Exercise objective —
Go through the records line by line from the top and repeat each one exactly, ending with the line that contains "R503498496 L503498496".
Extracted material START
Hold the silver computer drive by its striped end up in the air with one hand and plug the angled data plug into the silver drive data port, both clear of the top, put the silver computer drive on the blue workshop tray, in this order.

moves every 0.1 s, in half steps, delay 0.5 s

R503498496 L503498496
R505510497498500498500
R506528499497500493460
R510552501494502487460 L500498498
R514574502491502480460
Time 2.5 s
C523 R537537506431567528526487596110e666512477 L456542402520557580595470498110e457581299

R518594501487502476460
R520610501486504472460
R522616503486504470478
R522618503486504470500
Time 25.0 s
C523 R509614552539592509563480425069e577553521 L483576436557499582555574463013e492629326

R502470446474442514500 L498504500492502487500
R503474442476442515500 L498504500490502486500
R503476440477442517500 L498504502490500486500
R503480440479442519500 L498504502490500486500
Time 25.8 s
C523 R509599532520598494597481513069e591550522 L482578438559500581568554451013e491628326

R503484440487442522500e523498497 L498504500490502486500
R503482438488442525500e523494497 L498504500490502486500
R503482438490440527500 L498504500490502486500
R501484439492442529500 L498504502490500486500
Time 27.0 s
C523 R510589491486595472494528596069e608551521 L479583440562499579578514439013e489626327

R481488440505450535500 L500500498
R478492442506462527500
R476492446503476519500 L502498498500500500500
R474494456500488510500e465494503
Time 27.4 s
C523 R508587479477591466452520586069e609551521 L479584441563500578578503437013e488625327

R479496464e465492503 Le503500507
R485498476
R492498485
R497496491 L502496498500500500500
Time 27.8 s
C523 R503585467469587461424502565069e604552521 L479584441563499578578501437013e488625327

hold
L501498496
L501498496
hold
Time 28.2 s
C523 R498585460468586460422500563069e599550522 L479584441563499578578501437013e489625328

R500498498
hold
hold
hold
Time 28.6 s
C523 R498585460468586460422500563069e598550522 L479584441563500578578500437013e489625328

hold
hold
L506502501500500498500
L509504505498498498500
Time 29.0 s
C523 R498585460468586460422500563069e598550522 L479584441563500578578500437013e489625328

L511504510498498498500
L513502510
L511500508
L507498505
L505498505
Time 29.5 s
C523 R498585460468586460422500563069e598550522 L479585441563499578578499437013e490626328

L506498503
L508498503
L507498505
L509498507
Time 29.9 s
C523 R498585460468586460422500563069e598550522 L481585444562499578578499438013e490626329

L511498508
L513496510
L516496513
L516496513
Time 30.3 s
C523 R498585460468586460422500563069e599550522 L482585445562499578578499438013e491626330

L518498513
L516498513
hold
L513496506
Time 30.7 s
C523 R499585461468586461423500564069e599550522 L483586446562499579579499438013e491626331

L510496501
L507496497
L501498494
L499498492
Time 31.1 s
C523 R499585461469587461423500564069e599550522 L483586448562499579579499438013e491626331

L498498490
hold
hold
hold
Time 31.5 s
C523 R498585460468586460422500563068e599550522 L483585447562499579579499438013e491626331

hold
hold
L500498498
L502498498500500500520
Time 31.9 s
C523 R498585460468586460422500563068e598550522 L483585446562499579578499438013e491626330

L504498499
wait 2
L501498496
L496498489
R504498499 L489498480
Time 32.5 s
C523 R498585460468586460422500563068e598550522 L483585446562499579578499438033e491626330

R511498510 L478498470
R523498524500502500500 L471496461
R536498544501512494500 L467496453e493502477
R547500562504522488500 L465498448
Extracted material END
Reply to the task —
Hold the silver computer drive by its striped end up in the air with one hand and plug the angled data plug into the silver drive data port, both clear of the top, put the silver computer drive on the blue workshop tray, in this order.

moves every 0.1 s, in half steps, delay 0.5 s

R503498496 L503498496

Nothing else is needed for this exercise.